INTERVENTION
- Question écrite adressée à M. le président de la Polynésie française
- Objet : Conditions hasardeuses des « evasan » inter-îles dans l’archipel des Marquises
DOCUMENTS
Monsieur le Président, Ia ora na,
« Une femme meurt après 15 heures d’evasan ». Tel est le titre poignant d’un article paru le mercredi 6 juillet 2016 dans un quotidien de la place relatant les conditions déplorables de transfert d’une patiente de Ua Huka en état de choc septique.
Une perte humaine de plus sur la liste de Polynésiens des archipels éloignés, victimes de la carence, de l’inadaptation et de la désorganisation des moyens de secours inter-îles.
L’île infortunée de Ua Huka dont est originaire cette victime, avait déjà vécu pareil drame en octobre 2014 « après le décès d’un homme de 33 ans suite à un accident de voiture lors de son transfert vers Nuku Hiva… La lenteur et les conditions difficiles de son évasan avaient peut être empêché de sauver ce père de famille. »
D’octobre 2014 à juillet 2016, le Pays n’aura rien fait pour remédier à cette situation, absolument RIEN.

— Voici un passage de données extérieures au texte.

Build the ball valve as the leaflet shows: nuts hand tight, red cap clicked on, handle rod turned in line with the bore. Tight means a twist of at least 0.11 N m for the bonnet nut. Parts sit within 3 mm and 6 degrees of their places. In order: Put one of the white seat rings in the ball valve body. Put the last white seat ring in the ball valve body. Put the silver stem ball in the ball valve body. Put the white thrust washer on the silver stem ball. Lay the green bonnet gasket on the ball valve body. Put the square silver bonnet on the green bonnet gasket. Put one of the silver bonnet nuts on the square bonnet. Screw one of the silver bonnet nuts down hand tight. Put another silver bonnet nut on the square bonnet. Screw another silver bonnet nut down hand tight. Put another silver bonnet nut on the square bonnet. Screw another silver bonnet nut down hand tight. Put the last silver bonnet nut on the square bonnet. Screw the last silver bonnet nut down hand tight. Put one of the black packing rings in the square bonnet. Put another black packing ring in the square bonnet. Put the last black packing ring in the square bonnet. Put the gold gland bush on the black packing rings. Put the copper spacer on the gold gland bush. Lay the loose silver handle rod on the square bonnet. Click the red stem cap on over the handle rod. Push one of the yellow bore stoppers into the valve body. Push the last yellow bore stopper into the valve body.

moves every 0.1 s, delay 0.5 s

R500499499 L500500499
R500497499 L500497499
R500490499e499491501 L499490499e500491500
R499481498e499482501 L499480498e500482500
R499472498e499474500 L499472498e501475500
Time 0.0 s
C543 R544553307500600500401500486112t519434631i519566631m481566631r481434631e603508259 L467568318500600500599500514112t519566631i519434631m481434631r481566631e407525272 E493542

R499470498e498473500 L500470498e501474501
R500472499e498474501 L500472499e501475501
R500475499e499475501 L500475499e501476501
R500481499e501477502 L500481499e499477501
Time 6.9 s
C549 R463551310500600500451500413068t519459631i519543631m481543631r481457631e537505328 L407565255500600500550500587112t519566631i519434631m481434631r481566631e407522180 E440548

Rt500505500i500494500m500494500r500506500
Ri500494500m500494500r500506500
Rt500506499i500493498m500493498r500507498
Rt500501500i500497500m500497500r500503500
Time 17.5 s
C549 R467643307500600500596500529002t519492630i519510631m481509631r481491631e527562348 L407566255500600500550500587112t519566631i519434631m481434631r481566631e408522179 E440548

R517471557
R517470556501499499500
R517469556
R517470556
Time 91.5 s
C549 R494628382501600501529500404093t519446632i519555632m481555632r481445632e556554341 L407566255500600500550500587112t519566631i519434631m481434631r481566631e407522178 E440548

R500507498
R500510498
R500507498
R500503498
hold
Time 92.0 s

Ce nouvel événement tragique requiert pourtant des autorités du Pays d’agir rapidement :
afin que ce drame ne devienne pas un simple fait divers voué à retomber dans l’oubli, a fortiori dans l’indifférence la plus totale de votre gouvernement ;
en raison des demandes récurrentes émanant des maires de la communauté de communes des Marquises, impuissants et révoltés face au problème chronique des mauvaises conditions d’Evasans endurées au quotidien par leurs populations ;
en raison des risques croissants que les familles de victimes se mobilisent à juste titre pour déposer des recours contre le Pays.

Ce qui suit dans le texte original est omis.